Margaret, I know all their names. To call them names seems so crude. Each name is a collection of sensation, a bundling of memory, or narrative. To call another was to pass through that memory. Margaret, my eyes glinted gold in the light. My name was in those eyes. They held the last light of the sun as it sank beneath the treetops. I flared with that final burst, all urgency and passing. Margaret, I know all their smells. I remember all the twists of scent. I remember Charles, and the children’s scent, Mother’s, yours. Human scent is soft. It is like the bubbles in a glass of beer, pale and passing in the gold and then the cannonade of froth. I remember you in the scent of school desks and needlework. I remember you in the smell of cinnamon buns in the oven and conversations by the light of a lantern. I remember you in the smell of snow. Have been thinking of you often in this winter.
You were old enough to remember when they found Mother. Do you remember? She has resisted our move, but took the land instantly. Do you remember her garden? She was satisfied with the neat rows at first, but started to venture to the forest for its herbs, its fungus, the seclusion of its shade. She took to the land, but the forest took her. Do you remember the quiet that crept over her? It clouded her eyes, ate at the edges of her laugh. She had trouble remembering us. Your laugh could always call her back. You were the one who found her body. You came running to me, in a fit. I was punching down dough, helping cook in the kitchen. I always felt guilty for slipping cakes. I went with you and we found her torn and red. We buried her alone in the trees and at supper told Father what had happened. He stopped eating and understood.

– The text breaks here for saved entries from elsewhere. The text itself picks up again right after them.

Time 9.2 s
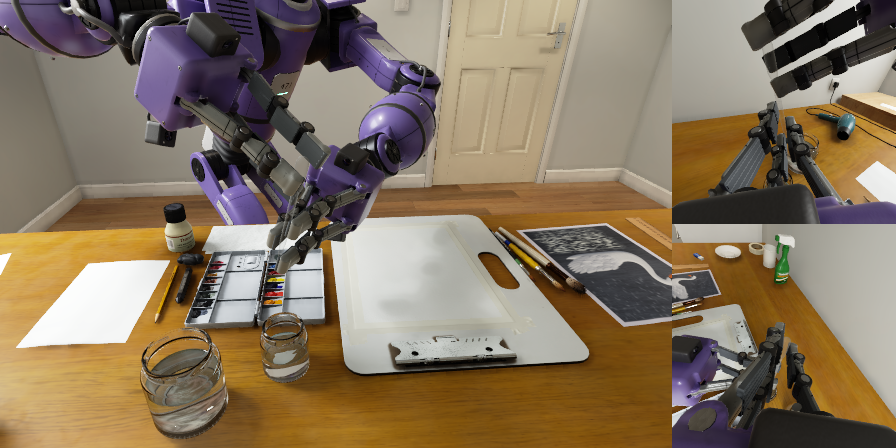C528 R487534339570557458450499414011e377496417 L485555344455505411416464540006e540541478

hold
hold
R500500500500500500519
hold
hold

In my dream, Charles comes to live on the edge of the forest. I come to him from time to time, but always melt away back into the woods. We pass the years bound like this. His patience carves lines into his face. I have felt a thousand lives, Margaret. I have had gallons of blood pump through these veins. I have tasted meat, just killed. I have brought litters upon litters into the woods. I have taught the young to scent, to stalk, the hunt. I have gone off to die countless times. Age dusts my pelt with grey. I meld back into the briars, the brambles, the clump of blackberries.

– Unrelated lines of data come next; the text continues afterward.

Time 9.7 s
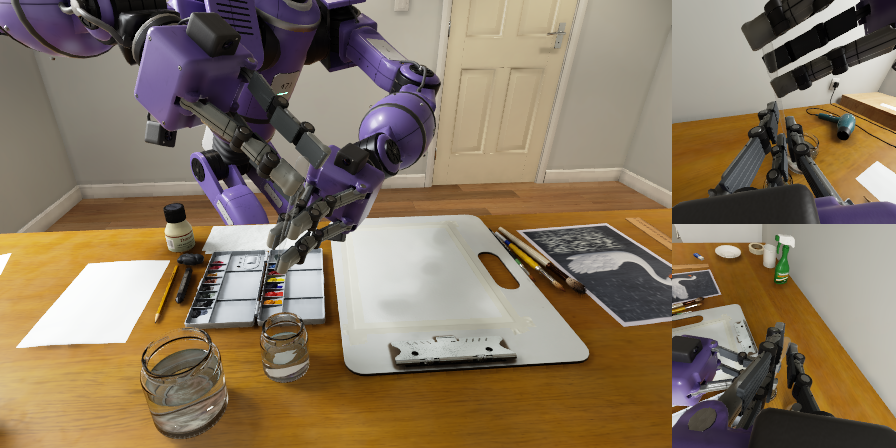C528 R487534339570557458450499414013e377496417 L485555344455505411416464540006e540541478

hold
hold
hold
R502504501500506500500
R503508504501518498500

You must believe me, Margaret, that I am entirely beside myself when I awake. Usually I have startled Charles in thrashing in my sleep and he is there, holding me as I awake. I do not know what I would do if he were not clasping me about the shoulders. Each time I wake, it feels harder to remember who it is I am. Please do not mention this to any of the Aunts. I have enough of their attention as things stand. This winter will pass as will these dreams. I hope this letter finds you well and peaceful. They are both luxuries in this world.